Medical malpractice lawsuits against OB/GYNs are common. According to the Medscape Malpractice Report 2019, OB/GYN & Women’s Health are one of the top four specialties for lawsuits, along with surgery, urology, and otolaryngology.
Having continuous medical malpractice coverage may not be enough to protect you against all claims. If you switch policies, even if you never practice without insurance, you may end up with uncovered liability exposures. An insurance rider providing tail coverage can protect you from this scenario.
OB/GYN Claims and the Statutes of Limitations
State law will determine the statutes of limitations on medical malpractice claims, and after the deadline has passed, a lawsuit may not be filed.
According to the National Conference of State Legislatures, most states have statutes that cover two or three years, but longer periods are possible under certain circumstances, such as when the patient is a minor, and some states have longer or shorter periods. In California, the deadline for a medical malpractice lawsuit is three years after the injury or one year after discovery, whichever is first, or three years or before age eight for a minor under age six, whichever is longer.
Like other doctors, OB/GYNs may be hit with a lawsuit months or even years after the injury occurs, especially if the injury was not known immediately. If the injury involves a fetus or infant, the delay between the injury and the lawsuit may be especially long.

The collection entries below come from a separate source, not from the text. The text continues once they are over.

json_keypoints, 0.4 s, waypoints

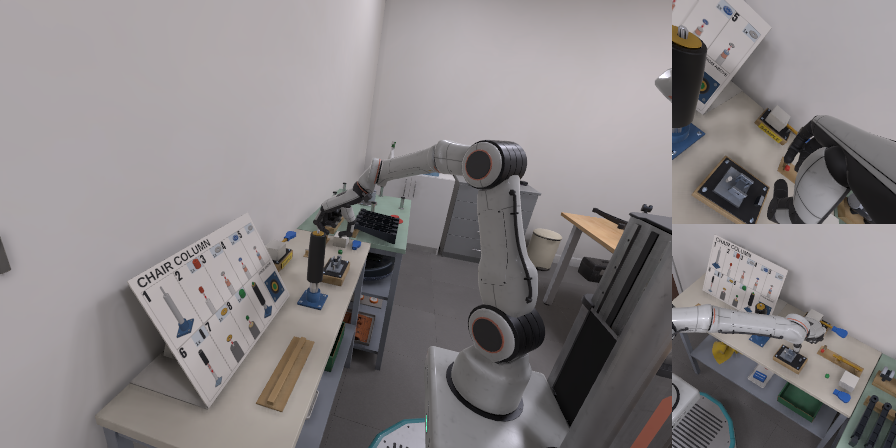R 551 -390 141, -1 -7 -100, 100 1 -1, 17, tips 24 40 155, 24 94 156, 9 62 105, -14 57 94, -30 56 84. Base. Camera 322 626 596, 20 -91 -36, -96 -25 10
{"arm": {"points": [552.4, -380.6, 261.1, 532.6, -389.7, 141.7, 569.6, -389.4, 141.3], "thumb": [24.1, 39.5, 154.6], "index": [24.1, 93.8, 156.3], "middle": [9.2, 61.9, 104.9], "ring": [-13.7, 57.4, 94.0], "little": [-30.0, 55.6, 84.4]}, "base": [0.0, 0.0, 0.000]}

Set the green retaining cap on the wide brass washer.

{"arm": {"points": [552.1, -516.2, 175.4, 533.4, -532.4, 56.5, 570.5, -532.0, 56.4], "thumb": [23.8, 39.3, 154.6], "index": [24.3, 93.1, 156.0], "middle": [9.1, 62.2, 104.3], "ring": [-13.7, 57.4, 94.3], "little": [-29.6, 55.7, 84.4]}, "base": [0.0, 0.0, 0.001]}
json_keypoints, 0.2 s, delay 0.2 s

Occurrence VS Claims-Made Coverage
Medical malpractice coverage can be written on an occurrence or claims-made basis. Which type of policy you have determines which claims will be covered.
With an occurrence policy, injuries are covered if they occur while the policy is in force, regardless of when the lawsuit is filed. With claims-made policies, claims are only covered if the injury occurs and the lawsuit is filed while the policy is in force.

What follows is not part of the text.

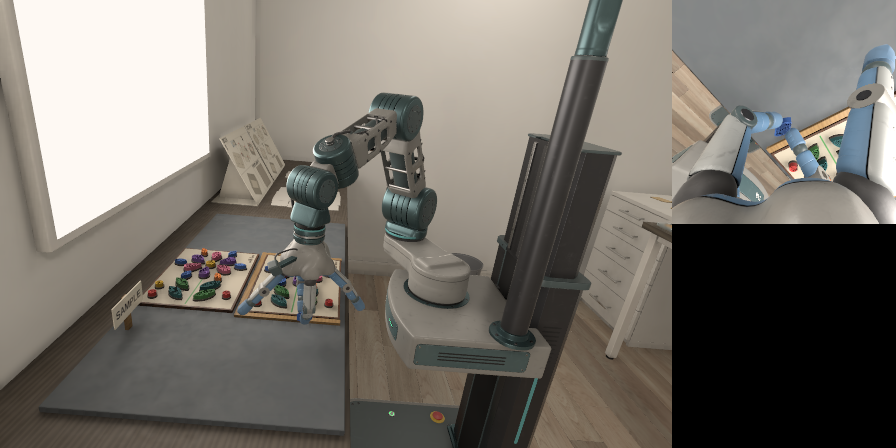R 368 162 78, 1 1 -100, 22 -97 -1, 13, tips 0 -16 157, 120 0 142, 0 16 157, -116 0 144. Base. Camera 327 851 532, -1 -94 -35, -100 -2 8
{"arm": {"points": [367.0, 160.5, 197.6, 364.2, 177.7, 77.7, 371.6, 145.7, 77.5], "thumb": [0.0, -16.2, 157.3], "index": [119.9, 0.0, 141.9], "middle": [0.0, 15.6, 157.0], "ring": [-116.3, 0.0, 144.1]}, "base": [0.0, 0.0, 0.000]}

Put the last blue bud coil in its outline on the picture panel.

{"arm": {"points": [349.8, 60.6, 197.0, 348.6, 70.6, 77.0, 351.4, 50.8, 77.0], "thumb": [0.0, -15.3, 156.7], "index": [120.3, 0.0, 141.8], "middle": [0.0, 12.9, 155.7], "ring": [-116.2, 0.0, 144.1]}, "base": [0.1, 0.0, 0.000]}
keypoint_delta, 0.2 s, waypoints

Unintended Consequences of Switching Policies
Let’s say you have a claims-made medical malpractice policy. At some point, you switch to a new insurance policy, possibly because you move or switch jobs. You never practice without insurance, so you assume you’re covered.
Then you learn about a medical malpractice lawsuit filed against you. It’s regarding an alleged injury that occurred at your old position, under your former claims-made insurance policy – and because that policy is no longer in force, the claim isn’t covered. Now you’re looking at paying the court fees and possibly a large settlement out of pocket.

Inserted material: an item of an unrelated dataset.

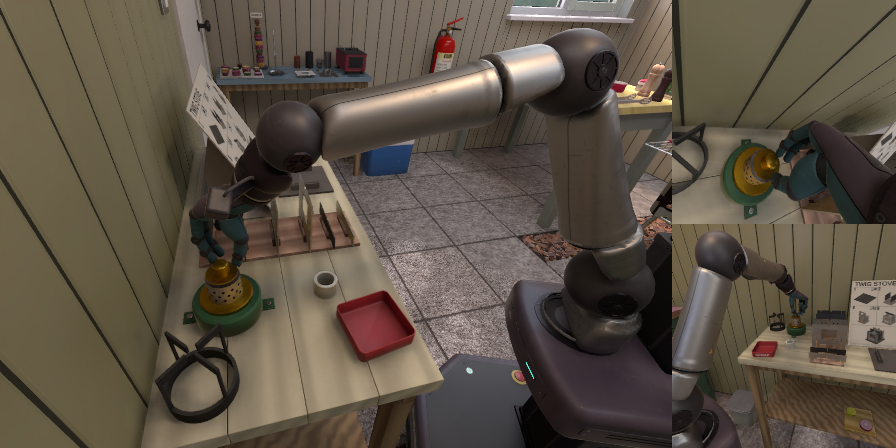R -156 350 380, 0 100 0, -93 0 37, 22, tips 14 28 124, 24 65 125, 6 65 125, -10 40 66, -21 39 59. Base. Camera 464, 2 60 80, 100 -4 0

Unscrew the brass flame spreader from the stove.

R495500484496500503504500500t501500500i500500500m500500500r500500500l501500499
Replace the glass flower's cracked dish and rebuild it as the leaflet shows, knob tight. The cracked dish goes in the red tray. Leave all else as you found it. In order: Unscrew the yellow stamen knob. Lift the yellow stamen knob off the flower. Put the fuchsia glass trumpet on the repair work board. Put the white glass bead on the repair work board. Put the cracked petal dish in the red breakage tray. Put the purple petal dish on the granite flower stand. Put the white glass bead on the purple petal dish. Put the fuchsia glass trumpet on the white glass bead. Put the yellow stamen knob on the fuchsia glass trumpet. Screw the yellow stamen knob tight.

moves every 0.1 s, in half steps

Protect Yourself with Tail Coverage
The scenario described is not far-fetched, and that means two things. One, you need to watch out for it, and two, there’s a solution for it. Insurance riders can provide tail coverage for medical malpractice lawsuits that are filed after coverage ends but for injuries that occurred while coverage was in force.
According to Today Hospitalist, the previous employer should pay for the tail insurance rider, and it’s important to ask about coverage when signing contracts.
But the most important thing is that you have coverage.
- Make sure you know whether your medical malpractice insurance is a claims-made or occurrence policy.
- If you have claims-made coverage, make sure you’re protected with tail coverage after your policy ends.